Messy code is often a minor problem compared to the contortions of the “build system” that is used to compile and link the program.


One of the comments below the article says “people do like to reinvent the wheel”, well… it’s not that people like to reinvent the wheel. A lot of scientists/engineers don’t even know those “wheels” exist and some of the wheels are wrapped within some more sophisticated yet complicated APIs that learning how to use those APIs are more timing-consuming than just inventing a get-the-job-done wheel.

As a graduate student, I always have to balance between “spending more time on the readability and optimization of my code so me, my advisor and the following graduate students can benefit from it” and “getting the job done so I can get the paper published and thereby get my degree sooner”. It’s a never ending battle…


Yes, it’s probably why people like using languages like Python.

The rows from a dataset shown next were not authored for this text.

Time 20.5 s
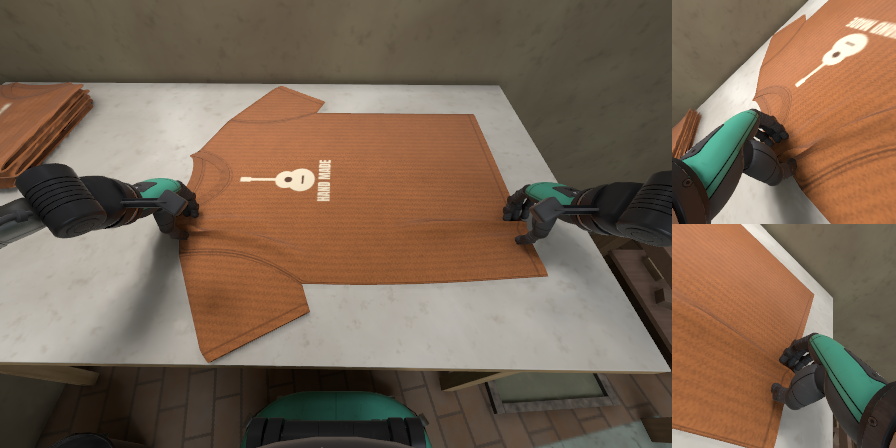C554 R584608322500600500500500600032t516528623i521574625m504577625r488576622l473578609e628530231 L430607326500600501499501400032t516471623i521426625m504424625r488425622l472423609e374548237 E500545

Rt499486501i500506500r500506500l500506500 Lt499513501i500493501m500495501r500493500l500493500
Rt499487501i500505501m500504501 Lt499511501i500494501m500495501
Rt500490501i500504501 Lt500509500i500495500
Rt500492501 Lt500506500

It looks to me (an outsider) like there may be a parallel between how people use APIs and how they use mathematics: There is a wealth of sophisticated results available that may very well apply to the particular case at hand, but sometimes it takes more time to find out if and how, than to build an ad-hoc solution.

Incidentally, I am happy to see the recent activity around modern Fortran here and on related sites. At the moment my own needs are mostly in symbolic computation and not exactly high performance, but I follow it all with interest.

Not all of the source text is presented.